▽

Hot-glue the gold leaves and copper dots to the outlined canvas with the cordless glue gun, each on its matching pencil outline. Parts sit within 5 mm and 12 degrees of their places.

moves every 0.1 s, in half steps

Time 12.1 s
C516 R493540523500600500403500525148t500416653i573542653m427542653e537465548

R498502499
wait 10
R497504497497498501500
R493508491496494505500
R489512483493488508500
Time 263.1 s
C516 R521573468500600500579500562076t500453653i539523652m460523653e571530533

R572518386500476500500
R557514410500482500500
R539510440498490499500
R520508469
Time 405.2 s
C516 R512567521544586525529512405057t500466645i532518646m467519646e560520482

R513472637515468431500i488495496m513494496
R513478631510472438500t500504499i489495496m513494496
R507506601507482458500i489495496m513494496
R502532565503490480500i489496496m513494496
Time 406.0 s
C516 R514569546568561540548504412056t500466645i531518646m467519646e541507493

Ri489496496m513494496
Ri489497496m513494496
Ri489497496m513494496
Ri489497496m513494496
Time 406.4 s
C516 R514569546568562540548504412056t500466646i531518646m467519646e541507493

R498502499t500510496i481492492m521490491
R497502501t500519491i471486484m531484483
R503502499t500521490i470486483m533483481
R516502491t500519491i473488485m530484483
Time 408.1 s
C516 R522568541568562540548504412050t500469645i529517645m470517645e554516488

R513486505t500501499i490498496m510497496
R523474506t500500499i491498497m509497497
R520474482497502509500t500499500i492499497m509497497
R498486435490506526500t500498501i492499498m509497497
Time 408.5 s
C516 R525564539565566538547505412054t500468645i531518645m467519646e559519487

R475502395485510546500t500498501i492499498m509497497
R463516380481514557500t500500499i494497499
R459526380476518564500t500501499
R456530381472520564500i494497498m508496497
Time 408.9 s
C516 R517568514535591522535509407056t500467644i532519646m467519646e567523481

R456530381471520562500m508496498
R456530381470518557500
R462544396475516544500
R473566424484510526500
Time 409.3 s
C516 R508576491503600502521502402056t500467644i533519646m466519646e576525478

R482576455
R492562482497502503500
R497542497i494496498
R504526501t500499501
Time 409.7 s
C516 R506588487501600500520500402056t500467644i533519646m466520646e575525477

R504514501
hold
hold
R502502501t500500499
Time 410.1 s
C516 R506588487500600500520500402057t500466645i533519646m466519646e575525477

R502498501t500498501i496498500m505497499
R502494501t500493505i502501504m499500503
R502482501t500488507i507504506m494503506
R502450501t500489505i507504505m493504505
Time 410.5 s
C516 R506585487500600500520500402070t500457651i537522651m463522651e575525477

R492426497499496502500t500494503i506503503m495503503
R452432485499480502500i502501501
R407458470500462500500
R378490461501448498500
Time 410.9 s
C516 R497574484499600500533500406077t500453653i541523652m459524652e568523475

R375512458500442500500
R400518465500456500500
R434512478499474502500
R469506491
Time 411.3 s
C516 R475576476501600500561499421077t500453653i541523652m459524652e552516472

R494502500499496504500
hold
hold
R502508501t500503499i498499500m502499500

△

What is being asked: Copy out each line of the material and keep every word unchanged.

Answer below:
Hot-glue the gold leaves and copper dots to the outlined canvas with the cordless glue gun, each on its matching pencil outline. Parts sit within 5 mm and 12 degrees of their places.

moves every 0.1 s, in half steps

Time 12.1 s
C516 R493540523500600500403500525148t500416653i573542653m427542653e537465548

R498502499
wait 10
R497504497497498501500
R493508491496494505500
R489512483493488508500
Time 263.1 s
C516 R521573468500600500579500562076t500453653i539523652m460523653e571530533

R572518386500476500500
R557514410500482500500
R539510440498490499500
R520508469
Time 405.2 s
C516 R512567521544586525529512405057t500466645i532518646m467519646e560520482

R513472637515468431500i488495496m513494496
R513478631510472438500t500504499i489495496m513494496
R507506601507482458500i489495496m513494496
R502532565503490480500i489496496m513494496
Time 406.0 s
C516 R514569546568561540548504412056t500466645i531518646m467519646e541507493

Ri489496496m513494496
Ri489497496m513494496
Ri489497496m513494496
Ri489497496m513494496
Time 406.4 s
C516 R514569546568562540548504412056t500466646i531518646m467519646e541507493

R498502499t500510496i481492492m521490491
R497502501t500519491i471486484m531484483
R503502499t500521490i470486483m533483481
R516502491t500519491i473488485m530484483
Time 408.1 s
C516 R522568541568562540548504412050t500469645i529517645m470517645e554516488

R513486505t500501499i490498496m510497496
R523474506t500500499i491498497m509497497
R520474482497502509500t500499500i492499497m509497497
R498486435490506526500t500498501i492499498m509497497
Time 408.5 s
C516 R525564539565566538547505412054t500468645i531518645m467519646e559519487

R475502395485510546500t500498501i492499498m509497497
R463516380481514557500t500500499i494497499
R459526380476518564500t500501499
R456530381472520564500i494497498m508496497
Time 408.9 s
C516 R517568514535591522535509407056t500467644i532519646m467519646e567523481

R456530381471520562500m508496498
R456530381470518557500
R462544396475516544500
R473566424484510526500
Time 409.3 s
C516 R508576491503600502521502402056t500467644i533519646m466519646e576525478

R482576455
R492562482497502503500
R497542497i494496498
R504526501t500499501
Time 409.7 s
C516 R506588487501600500520500402056t500467644i533519646m466520646e575525477

R504514501
hold
hold
R502502501t500500499
Time 410.1 s
C516 R506588487500600500520500402057t500466645i533519646m466519646e575525477

R502498501t500498501i496498500m505497499
R502494501t500493505i502501504m499500503
R502482501t500488507i507504506m494503506
R502450501t500489505i507504505m493504505
Time 410.5 s
C516 R506585487500600500520500402070t500457651i537522651m463522651e575525477

R492426497499496502500t500494503i506503503m495503503
R452432485499480502500i502501501
R407458470500462500500
R378490461501448498500
Time 410.9 s
C516 R497574484499600500533500406077t500453653i541523652m459524652e568523475

R375512458500442500500
R400518465500456500500
R434512478499474502500
R469506491
Time 411.3 s
C516 R475576476501600500561499421077t500453653i541523652m459524652e552516472

R494502500499496504500
hold
hold
R502508501t500503499i498499500m502499500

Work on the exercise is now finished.